Em visitas aos líderes de facções criminosas nas penitenciárias, seus advogados recebem informações para a manutenção da vida dessas facções. O mais chocante disso tudo é o fato de um dos presos, o vice-presidente do Condepe, aceitar a quantia mensal de quatro mil e quinhentos reais do crime organizado para repassar informações privilegiadas. Quatro mil e quinhentos reais, em média, é o salário de um policial com mais de dez anos de profissão no Brasil.
Como os advogados do crime organizado não conseguiram infiltrar-se no Condepe cooptaram seu vice-presidente para montar um banco de dados com nomes de servidores da Segurança Pública, inclusive de seus familiares, para serem assassinados conforme a conveniência dos líderes protegidos, de seus inimigos, em presídios brasileiros sustentados pelo erário público e defendidos pelo falso dilema do programa de Fátima Bernardes. Em nota, a emissora defendeu a apresentadora dizendo que o programa “sempre preza pelo respeito a todos” e que tem defendido PMs.
Quando entrevistei a filósofa e psicanalista Viviane Mosé para a 6ª edição da Revista Criticartes a ser lançada no primeiro trimestre de 2017, elaborei questões pontuais sobre a condição de existência do ser humano. Sabedor de que Mosé é uma estudiosa de Nietzsche, questionei-lhe sobre o sofrimento e a solidão. Por vários momentos, suas respostas permearam questionamentos coerentes sobre os dilemas humanos. Mas o que é um dilema?
A lexicografia dirá tratar-se de “raciocínio que parte de premissas contraditórias e mutuamente excludentes, mas que paradoxalmente terminam por fundamentar uma mesma conclusão”. A escolha é sempre o ponto alto de um dilema e, nem sempre, o resultado dessa escolha será de acordo com aquilo que a sociedade defende como valor pétreo. Um exemplo disso são as excludentes de ilicitudes contempladas no Código Penal Brasileiro. No Brasil não há pena de morte chancelada pelo Estado.

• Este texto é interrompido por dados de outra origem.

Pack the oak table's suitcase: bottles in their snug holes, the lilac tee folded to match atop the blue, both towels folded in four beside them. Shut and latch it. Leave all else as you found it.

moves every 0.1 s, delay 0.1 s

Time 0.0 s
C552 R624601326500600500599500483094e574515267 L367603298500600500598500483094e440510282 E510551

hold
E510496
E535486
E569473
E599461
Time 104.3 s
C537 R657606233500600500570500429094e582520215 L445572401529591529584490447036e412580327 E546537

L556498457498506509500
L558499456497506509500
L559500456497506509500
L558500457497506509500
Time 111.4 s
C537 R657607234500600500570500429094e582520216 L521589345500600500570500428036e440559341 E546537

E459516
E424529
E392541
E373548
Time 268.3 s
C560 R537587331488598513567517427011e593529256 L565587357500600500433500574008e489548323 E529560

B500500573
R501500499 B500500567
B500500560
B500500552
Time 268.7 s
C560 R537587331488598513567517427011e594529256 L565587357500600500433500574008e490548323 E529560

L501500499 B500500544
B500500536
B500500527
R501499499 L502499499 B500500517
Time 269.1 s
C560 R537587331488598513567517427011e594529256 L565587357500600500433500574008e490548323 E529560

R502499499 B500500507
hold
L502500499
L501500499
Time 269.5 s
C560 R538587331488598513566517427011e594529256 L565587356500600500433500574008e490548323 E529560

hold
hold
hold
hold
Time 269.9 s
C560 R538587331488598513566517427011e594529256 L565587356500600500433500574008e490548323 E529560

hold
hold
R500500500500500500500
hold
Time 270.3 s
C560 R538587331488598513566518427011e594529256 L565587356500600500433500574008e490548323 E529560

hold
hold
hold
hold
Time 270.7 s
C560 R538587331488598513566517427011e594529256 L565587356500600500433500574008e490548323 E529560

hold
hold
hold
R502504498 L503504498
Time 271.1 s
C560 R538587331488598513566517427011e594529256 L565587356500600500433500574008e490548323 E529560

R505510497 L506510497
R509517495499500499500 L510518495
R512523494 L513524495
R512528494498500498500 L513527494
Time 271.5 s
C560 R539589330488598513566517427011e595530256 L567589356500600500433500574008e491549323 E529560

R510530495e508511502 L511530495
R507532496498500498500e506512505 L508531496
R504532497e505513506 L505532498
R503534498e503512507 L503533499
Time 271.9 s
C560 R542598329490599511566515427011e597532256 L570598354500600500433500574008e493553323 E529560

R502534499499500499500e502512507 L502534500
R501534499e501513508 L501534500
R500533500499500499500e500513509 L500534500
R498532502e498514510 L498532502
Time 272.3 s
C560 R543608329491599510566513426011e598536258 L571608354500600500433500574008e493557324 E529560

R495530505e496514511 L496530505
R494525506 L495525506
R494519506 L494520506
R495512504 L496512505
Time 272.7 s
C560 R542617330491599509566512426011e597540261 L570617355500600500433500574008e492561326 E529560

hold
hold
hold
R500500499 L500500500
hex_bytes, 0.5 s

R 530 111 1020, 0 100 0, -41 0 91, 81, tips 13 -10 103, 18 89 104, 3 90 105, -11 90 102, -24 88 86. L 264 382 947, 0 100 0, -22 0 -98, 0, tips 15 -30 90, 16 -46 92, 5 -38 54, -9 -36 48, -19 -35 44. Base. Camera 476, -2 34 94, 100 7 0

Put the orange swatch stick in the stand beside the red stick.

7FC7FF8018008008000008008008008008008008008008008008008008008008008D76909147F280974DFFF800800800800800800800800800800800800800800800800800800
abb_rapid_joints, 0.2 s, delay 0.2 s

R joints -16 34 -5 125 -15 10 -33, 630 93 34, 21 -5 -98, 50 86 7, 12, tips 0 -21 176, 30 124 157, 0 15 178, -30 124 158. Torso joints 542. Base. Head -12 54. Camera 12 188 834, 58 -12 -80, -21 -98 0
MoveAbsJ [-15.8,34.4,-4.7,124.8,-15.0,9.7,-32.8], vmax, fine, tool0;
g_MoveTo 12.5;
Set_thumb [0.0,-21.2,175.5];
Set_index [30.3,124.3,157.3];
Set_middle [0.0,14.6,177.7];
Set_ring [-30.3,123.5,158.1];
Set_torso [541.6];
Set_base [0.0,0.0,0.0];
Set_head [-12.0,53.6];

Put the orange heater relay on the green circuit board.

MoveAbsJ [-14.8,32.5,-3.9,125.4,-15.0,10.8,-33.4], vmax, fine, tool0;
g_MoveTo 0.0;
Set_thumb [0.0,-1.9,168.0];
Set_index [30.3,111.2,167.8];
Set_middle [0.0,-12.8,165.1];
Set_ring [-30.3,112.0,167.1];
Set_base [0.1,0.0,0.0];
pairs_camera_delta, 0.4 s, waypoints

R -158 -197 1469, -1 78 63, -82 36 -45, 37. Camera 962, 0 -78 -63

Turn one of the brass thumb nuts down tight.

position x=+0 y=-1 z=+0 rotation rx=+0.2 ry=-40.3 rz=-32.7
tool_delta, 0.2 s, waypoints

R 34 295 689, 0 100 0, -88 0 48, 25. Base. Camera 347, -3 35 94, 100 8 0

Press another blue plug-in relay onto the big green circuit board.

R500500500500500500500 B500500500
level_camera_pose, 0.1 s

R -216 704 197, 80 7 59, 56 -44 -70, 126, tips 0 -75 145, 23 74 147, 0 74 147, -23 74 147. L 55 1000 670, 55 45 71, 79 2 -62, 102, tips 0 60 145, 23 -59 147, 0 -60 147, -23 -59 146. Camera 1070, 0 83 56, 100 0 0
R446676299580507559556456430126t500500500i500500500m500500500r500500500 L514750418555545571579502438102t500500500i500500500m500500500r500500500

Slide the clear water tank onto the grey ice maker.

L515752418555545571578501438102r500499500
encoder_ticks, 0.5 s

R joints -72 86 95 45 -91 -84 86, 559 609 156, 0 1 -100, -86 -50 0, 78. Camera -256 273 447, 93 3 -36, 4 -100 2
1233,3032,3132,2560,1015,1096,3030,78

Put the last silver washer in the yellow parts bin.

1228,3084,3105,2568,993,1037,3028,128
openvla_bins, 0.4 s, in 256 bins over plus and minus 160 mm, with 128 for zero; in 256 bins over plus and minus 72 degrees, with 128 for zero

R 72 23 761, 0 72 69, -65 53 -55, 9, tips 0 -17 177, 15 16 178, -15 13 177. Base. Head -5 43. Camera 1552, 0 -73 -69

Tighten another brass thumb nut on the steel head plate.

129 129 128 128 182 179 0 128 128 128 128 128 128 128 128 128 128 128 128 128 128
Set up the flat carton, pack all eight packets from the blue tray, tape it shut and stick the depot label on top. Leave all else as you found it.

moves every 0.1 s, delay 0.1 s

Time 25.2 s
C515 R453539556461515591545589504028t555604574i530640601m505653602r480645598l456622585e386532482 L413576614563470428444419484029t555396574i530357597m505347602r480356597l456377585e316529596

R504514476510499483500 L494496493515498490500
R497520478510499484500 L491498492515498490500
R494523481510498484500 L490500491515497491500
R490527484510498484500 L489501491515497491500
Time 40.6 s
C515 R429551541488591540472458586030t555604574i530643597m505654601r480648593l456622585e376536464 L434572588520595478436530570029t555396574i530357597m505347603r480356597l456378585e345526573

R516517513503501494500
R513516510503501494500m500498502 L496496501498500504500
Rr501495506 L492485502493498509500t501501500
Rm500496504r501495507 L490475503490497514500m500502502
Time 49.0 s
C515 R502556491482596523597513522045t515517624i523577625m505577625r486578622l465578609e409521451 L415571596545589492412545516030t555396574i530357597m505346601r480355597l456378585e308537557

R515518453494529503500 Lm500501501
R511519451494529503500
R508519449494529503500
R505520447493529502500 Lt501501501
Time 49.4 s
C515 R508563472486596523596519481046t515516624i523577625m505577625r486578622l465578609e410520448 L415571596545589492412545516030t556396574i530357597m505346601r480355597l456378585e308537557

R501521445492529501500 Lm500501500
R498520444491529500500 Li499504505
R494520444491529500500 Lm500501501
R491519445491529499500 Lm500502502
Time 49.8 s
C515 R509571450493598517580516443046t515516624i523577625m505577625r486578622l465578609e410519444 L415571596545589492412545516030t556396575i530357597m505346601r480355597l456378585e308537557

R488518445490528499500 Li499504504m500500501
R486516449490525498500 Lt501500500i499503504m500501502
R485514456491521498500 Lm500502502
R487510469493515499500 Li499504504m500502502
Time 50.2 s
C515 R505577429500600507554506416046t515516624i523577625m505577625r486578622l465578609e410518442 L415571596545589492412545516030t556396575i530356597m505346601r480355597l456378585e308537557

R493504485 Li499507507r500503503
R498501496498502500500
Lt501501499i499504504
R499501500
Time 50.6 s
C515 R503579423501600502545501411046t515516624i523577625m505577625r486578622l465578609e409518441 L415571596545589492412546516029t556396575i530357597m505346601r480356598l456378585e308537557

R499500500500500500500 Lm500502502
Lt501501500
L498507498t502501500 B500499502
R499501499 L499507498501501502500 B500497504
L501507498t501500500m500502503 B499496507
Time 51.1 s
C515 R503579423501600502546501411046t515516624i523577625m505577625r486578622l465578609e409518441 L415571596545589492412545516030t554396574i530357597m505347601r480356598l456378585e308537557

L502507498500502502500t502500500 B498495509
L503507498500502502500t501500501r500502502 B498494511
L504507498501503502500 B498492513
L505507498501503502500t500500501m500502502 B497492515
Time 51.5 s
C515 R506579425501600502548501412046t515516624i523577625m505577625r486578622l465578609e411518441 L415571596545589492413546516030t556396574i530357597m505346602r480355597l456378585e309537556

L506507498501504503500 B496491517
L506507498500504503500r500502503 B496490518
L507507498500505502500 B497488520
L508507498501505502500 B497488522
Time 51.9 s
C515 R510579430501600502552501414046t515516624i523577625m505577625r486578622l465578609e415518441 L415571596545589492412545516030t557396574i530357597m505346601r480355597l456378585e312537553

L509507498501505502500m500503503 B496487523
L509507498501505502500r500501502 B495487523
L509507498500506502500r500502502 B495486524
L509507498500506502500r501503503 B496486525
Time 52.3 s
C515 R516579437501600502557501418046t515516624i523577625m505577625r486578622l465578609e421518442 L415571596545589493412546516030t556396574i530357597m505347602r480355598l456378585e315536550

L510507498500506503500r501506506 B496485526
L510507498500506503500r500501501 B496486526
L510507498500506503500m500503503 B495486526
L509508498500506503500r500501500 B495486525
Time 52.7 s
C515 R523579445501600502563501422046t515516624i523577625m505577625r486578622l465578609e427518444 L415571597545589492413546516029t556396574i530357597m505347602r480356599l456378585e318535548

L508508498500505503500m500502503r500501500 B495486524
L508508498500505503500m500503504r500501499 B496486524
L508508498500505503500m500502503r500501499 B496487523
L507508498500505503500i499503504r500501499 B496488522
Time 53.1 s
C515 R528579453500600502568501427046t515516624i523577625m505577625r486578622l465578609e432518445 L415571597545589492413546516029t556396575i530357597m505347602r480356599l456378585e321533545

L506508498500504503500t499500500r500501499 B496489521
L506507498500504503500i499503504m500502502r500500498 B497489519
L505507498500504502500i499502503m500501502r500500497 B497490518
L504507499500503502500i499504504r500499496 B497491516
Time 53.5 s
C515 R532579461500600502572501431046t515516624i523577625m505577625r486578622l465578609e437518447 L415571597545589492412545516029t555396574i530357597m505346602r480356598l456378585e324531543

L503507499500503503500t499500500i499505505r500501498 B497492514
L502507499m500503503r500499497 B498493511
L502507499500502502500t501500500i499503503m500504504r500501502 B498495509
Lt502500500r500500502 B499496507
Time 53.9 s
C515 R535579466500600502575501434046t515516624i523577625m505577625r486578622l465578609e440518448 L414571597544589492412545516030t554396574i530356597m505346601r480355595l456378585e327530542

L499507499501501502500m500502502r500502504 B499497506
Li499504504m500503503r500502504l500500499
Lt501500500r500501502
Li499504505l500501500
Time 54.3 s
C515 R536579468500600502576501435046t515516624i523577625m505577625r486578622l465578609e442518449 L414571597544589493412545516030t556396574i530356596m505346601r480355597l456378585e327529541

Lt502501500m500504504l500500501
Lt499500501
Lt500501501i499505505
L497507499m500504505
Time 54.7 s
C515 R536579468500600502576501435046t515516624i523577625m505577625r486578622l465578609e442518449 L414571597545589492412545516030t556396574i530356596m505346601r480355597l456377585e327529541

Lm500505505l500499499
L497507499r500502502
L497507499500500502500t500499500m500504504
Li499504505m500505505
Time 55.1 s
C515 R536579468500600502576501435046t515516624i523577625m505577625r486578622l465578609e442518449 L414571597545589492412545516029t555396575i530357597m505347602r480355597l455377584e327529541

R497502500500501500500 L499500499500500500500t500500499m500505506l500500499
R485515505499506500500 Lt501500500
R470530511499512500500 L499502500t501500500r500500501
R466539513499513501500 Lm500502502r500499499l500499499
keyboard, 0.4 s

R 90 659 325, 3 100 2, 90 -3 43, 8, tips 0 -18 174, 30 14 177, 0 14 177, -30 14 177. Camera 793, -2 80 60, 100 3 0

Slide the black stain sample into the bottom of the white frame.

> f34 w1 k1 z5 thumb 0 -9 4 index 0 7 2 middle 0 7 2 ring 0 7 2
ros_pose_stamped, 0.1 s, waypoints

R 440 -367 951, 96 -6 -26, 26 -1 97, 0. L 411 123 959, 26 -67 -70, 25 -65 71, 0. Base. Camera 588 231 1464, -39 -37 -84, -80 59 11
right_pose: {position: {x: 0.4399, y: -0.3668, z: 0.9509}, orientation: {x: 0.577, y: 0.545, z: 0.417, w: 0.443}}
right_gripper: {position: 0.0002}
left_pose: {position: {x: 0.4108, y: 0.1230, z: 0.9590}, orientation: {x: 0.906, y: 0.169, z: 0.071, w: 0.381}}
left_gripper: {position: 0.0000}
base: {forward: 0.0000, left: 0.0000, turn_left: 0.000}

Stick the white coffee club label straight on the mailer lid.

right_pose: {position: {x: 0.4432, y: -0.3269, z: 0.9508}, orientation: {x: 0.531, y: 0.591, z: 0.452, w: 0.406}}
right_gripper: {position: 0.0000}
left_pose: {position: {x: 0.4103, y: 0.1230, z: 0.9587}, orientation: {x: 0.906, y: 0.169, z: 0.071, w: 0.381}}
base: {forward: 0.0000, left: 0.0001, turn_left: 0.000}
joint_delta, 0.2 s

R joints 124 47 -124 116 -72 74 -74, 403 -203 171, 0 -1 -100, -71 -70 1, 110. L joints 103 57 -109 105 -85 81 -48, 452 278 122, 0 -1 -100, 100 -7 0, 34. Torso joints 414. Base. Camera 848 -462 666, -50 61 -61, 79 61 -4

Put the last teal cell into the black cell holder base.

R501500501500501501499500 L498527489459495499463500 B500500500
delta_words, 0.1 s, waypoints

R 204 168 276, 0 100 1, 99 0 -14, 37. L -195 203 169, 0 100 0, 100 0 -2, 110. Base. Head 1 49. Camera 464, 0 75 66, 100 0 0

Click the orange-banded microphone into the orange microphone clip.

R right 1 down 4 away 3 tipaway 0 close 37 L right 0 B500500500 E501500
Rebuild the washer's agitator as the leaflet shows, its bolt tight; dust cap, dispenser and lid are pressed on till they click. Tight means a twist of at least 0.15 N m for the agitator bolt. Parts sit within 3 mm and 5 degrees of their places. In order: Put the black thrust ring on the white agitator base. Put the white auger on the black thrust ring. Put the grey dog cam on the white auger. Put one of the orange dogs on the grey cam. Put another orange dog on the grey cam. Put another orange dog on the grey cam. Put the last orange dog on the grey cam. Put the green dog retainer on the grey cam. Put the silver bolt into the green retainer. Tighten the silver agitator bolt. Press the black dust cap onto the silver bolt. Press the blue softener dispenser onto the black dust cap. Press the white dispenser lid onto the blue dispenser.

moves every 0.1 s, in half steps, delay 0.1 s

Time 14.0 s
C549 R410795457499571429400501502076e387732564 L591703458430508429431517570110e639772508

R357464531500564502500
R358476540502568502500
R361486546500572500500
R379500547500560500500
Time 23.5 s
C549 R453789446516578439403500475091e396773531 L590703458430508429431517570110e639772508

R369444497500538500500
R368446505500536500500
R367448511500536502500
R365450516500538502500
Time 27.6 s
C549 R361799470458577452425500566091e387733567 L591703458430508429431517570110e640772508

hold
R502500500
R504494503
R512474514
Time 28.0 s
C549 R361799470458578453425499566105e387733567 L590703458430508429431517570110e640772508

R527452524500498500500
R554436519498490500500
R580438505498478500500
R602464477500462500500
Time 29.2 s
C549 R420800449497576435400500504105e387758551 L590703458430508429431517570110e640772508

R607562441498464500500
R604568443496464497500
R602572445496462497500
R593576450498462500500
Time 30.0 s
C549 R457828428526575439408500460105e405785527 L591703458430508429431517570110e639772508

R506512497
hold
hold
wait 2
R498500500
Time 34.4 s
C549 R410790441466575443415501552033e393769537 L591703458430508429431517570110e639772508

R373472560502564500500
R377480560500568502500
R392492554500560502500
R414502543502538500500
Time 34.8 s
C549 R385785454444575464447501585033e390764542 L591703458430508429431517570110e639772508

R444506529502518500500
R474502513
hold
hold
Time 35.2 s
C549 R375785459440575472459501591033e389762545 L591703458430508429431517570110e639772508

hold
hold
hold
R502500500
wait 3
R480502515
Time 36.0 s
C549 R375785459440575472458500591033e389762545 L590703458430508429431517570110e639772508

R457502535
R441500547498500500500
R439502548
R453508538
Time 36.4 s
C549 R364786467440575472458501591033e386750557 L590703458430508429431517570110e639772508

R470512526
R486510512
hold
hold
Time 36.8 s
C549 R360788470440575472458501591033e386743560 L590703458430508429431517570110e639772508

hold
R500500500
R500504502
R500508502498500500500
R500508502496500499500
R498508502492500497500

Na prática, um pai que matar seu filho bebê por não tê-lo observado atrás de seu veículo, ao sair de casa pela manhã para trabalhar, dificilmente será condenado à prisão. Uma vez que não houve dolo, os magistrados entendem que a dor permanente do pai pela morte do filho já é uma condenação extrema.
Vários são os exemplos de dilemas morais a que somos submetidos o tempo todo. No meu livro Subjetividade na Pós-modernidade tem um artigo chamado “É correto mentir para salvar uma vida?”, onde apresento as seis principais visões éticas que auxiliam, de fato, as pessoas refletirem sobre os dilemas humanos. Ainda que um programa de televisão contribua para o debate desses dilemas, a investigação e a leitura são os recursos mais confiáveis para a formação da opinião pública.
Conclui-se este artigo afirmando-se que o dilema moral apresentado pelo programa da Fátima Bernardes, além de astutamente mal elaborado, induz o grande público ao erro. Isso não significa negar a condição humana do traficante. Ele é um ser humano. Centenas, senão milhares de ocorrências policiais no Brasil em que, após intensa troca de tiros e resposta firme da Polícia à injusta agressão, traficantes e criminosos feridos são socorridos aos prontos-socorros, o que faz da profissão policial um exemplo de heróis que lidam diariamente com dilemas morais; que acreditam na Justiça brasileira e apresentam criminosos para um julgamento justo e legal.
Os Policiais do Brasil são hostilizados por quem juraram defender, mesmo com o risco da própria vida. Este sim é um dilema moral tratado de forma ideológica e imoral.

* Policial Militar da PMMS; membro da Academia Douradense de Letras; Bacharel em Ciências Sociais pela Universidade Federal da Grande Dourados; criador da Revista Criticartes; fundador da Associação dos Cordelistas de Mato Grosso do Sul; atua na Comunicação Social do 3º BPM em Dourados, MS.